The third job, knowing what each key actually costs, comes from the token-usage metric, broken down by the same user_id. agentgateway records input and output tokens per request, so you can total a user's daily consumption and turn it into money with your provider's pricing.

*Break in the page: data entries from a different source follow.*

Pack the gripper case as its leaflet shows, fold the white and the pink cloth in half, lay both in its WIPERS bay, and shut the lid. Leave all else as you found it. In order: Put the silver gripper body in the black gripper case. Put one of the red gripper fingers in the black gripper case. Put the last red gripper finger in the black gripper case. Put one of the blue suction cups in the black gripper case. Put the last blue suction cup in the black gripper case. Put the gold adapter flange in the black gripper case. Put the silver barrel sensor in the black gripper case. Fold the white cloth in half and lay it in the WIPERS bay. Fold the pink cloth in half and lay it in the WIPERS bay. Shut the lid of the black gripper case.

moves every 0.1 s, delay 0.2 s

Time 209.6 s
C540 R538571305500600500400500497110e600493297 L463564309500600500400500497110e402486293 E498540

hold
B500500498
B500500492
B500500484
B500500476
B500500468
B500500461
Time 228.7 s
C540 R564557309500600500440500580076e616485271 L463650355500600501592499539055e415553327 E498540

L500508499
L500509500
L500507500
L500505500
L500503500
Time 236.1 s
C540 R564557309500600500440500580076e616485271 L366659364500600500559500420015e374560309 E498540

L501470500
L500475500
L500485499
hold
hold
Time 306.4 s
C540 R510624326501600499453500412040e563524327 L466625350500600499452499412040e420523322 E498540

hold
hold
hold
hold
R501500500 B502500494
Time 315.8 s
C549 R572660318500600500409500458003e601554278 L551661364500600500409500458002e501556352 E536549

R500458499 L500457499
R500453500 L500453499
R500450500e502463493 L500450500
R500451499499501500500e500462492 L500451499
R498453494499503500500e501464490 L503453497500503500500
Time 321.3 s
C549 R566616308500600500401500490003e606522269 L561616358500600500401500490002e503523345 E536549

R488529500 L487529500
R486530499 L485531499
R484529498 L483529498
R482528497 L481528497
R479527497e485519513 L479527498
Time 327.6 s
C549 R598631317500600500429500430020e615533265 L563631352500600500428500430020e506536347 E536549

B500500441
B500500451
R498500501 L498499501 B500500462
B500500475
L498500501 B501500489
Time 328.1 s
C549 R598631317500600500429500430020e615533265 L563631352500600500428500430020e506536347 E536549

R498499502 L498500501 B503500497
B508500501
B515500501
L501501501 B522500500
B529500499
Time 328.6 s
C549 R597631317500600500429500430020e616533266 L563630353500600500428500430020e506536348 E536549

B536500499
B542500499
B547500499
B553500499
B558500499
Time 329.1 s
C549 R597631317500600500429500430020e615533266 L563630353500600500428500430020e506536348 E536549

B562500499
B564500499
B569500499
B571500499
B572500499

# Total tokens per user over the last 24h
sum by (user_id) (
  increase(agentgateway_gen_ai_client_token_usage_sum{gen_ai_token_type="input"}[24h]) +
  increase(agentgateway_gen_ai_client_token_usage_sum{gen_ai_token_type="output"}[24h])
)

# Percentage of a 100k daily budget used, per user
(sum by (user_id) (
  increase(agentgateway_gen_ai_client_token_usage_sum{gen_ai_token_type="input"}[24h]) +
  increase(agentgateway_gen_ai_client_token_usage_sum{gen_ai_token_type="output"}[24h])
) / 100000) * 100

# Cost per user (example: $0.50 / 1M input, $1.50 / 1M output)
sum by (user_id) (
  ((rate(agentgateway_gen_ai_client_token_usage_sum{gen_ai_token_type="input"}[24h])  / 1e6) * 0.50) +
  ((rate(agentgateway_gen_ai_client_token_usage_sum{gen_ai_token_type="output"}[24h]) / 1e6) * 1.50)
)

One policy area per policy

If two EnterpriseAgentgatewayPolicy resources target the same Gateway or route with overlapping backend.ai fields, one silently overwrites the other based on creation order, and both still report ACCEPTED and ATTACHED. Keep auth, rate limiting, and guards in separate policies, as the examples above do, so they compose instead of clobbering each other.

Checklist

Standing up virtual keys

Two different keys: the provider credential hides at backend.policies.auth.secretRef, the virtual key is the client-facing handle in the API-key Secret. Don't conflate them.
Identity rides on key metadata. metadata.user_id is what the rate limiter and the metrics both key on, pulled out with apiKey.metadata.user_id in CEL.
Budgets need both halves: the rateLimit policy declares what to meter (unit: Tokens, keyed by user), the rate-limit-server ConfigMap holds how much. The domain and descriptor key must match across the two.
Use mode: Strict on apiKeyAuthentication so a missing key is rejected, not waved through.
Rate limiting runs before prompt guards, so a request blocked by a guard has still spent budget. Authentication runs before rate limiting, so a bad key spends nothing.
Scale by adding metadata, not new machinery: a tier field gives you tiered budgets, a tenant_id field gives you multi-tenant keys, both as extra descriptor entries.
Split auth, rate limiting, and guards into separate policies. Overlapping backend.ai fields in two policies silently overwrite by creation order while both show healthy status.
Keep metric label cardinality sane. user_id is fine for spend tracking; resist adding high-cardinality labels that will overwhelm Prometheus.